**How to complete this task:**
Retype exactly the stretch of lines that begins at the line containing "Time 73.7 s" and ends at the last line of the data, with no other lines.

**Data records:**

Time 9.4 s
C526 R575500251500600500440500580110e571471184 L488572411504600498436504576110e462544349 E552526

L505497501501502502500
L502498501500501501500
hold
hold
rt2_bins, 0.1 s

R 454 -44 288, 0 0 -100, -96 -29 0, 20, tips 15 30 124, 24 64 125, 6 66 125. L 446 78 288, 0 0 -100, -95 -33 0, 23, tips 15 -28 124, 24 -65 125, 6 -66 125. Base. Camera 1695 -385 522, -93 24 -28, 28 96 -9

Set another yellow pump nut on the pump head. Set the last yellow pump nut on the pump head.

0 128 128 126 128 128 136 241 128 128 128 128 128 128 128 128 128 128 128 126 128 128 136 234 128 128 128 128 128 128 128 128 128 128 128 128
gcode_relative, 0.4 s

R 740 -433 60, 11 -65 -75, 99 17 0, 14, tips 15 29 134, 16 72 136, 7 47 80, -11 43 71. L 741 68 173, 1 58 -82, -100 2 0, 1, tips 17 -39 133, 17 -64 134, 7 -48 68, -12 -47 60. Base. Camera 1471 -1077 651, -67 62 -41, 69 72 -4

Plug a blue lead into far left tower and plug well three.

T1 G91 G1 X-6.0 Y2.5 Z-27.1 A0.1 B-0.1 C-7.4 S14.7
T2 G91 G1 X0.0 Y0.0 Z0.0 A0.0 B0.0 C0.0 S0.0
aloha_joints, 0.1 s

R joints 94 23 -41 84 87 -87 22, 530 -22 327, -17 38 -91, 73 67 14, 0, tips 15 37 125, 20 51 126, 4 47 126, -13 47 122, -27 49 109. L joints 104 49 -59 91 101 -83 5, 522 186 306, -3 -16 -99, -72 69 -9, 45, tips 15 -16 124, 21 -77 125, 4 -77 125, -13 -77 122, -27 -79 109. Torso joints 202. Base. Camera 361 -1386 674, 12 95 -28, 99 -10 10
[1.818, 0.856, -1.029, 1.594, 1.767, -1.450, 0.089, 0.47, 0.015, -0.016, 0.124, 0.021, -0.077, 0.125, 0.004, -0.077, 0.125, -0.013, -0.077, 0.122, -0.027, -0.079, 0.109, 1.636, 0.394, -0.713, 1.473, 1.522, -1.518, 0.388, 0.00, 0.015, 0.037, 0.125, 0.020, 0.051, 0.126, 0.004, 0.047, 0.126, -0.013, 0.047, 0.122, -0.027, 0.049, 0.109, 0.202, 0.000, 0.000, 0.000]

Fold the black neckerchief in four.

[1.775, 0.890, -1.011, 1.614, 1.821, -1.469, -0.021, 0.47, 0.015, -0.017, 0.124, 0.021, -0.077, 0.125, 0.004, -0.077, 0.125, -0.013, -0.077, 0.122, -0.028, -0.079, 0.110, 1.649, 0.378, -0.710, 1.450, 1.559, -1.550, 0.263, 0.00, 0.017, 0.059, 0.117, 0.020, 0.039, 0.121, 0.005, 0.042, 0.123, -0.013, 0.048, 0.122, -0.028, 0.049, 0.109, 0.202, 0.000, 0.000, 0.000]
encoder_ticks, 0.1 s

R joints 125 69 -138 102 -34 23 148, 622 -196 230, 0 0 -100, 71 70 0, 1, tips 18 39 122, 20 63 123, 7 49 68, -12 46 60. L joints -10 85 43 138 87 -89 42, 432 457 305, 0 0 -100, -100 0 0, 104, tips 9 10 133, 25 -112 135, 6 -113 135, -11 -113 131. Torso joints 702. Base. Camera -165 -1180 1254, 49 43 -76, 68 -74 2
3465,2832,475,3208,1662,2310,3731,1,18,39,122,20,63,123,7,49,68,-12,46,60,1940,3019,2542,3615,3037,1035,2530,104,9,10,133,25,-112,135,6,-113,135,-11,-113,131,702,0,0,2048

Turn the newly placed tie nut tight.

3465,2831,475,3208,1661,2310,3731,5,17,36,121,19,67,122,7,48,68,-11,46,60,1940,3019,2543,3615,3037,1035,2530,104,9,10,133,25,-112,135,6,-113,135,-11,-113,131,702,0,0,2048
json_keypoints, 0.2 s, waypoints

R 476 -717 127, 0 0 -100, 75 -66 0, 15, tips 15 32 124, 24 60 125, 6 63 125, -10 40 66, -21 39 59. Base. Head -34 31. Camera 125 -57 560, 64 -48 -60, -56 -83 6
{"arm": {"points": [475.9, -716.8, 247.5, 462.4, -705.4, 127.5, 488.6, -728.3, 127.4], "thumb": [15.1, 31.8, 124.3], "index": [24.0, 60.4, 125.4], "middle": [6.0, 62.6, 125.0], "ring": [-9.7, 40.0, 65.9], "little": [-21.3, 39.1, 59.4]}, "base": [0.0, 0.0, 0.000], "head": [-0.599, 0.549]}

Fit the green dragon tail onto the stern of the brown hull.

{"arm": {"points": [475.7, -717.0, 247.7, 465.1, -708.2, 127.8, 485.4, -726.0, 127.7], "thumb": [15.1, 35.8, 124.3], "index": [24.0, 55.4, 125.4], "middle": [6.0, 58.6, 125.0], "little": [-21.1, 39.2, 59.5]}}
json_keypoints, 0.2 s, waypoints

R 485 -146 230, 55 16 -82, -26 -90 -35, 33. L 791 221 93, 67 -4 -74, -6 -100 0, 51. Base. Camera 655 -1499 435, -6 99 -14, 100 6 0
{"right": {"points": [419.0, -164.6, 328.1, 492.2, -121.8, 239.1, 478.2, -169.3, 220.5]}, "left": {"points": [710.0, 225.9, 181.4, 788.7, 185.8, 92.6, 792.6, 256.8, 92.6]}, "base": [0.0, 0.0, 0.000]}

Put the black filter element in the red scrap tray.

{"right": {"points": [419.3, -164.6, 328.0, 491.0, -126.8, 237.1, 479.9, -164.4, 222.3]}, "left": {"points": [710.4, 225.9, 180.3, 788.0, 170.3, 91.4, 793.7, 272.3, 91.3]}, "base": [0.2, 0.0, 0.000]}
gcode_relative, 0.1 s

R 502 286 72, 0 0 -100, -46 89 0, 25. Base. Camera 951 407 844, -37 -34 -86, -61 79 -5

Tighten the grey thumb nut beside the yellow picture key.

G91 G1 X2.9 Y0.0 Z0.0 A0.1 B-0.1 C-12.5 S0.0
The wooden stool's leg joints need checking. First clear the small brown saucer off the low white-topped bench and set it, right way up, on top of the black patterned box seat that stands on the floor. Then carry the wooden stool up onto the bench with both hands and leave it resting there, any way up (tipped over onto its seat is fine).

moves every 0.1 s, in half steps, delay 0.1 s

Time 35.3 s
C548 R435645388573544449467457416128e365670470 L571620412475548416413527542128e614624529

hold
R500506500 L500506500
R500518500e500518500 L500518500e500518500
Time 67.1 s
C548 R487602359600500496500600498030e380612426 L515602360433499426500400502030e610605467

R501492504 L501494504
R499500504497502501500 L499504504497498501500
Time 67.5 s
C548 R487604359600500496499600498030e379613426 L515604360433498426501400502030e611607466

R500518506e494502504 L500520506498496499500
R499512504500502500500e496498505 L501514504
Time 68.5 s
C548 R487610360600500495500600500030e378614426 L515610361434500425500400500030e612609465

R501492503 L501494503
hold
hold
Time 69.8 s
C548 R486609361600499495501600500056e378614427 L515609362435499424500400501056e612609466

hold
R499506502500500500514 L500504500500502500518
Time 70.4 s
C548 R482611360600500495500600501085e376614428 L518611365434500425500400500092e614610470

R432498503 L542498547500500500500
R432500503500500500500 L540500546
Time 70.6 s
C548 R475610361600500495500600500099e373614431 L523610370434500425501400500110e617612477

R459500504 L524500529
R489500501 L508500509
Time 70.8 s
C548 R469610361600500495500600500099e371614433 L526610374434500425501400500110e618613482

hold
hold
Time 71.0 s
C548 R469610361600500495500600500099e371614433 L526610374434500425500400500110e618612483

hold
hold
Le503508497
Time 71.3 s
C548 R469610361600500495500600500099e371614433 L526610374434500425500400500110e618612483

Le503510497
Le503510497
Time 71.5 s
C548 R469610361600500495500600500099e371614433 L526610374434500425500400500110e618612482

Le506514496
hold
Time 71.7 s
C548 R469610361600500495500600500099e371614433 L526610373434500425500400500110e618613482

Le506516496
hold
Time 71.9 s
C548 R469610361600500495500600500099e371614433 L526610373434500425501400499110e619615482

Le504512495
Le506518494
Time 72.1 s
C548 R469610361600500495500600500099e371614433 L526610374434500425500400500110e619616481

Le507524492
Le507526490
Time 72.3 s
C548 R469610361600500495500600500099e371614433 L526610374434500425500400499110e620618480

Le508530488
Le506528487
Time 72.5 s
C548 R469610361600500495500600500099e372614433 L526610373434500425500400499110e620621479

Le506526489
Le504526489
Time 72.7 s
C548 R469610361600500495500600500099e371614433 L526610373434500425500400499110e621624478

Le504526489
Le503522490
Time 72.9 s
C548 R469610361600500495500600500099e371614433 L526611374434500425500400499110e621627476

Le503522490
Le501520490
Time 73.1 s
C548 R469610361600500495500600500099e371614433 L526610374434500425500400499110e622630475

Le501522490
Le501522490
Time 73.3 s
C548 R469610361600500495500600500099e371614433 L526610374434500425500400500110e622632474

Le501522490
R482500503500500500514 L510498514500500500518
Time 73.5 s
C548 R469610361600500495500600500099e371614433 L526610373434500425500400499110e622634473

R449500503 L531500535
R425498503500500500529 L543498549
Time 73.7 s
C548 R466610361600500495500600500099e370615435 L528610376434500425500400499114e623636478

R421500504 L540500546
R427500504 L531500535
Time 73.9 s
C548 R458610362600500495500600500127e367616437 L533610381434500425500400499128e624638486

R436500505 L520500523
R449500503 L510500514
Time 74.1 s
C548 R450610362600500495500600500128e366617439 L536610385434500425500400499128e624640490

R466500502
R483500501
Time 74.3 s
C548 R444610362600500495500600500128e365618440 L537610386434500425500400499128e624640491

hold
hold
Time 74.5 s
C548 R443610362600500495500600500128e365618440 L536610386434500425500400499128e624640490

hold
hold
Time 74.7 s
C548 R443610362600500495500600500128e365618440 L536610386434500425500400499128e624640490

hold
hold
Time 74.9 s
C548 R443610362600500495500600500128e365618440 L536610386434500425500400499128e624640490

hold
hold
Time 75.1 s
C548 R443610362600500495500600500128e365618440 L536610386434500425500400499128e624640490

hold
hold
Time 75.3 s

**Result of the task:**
Time 73.7 s
C548 R466610361600500495500600500099e370615435 L528610376434500425500400499114e623636478

R421500504 L540500546
R427500504 L531500535
Time 73.9 s
C548 R458610362600500495500600500127e367616437 L533610381434500425500400499128e624638486

R436500505 L520500523
R449500503 L510500514
Time 74.1 s
C548 R450610362600500495500600500128e366617439 L536610385434500425500400499128e624640490

R466500502
R483500501
Time 74.3 s
C548 R444610362600500495500600500128e365618440 L537610386434500425500400499128e624640491

hold
hold
Time 74.5 s
C548 R443610362600500495500600500128e365618440 L536610386434500425500400499128e624640490

hold
hold
Time 74.7 s
C548 R443610362600500495500600500128e365618440 L536610386434500425500400499128e624640490

hold
hold
Time 74.9 s
C548 R443610362600500495500600500128e365618440 L536610386434500425500400499128e624640490

hold
hold
Time 75.1 s
C548 R443610362600500495500600500128e365618440 L536610386434500425500400499128e624640490

hold
hold
Time 75.3 s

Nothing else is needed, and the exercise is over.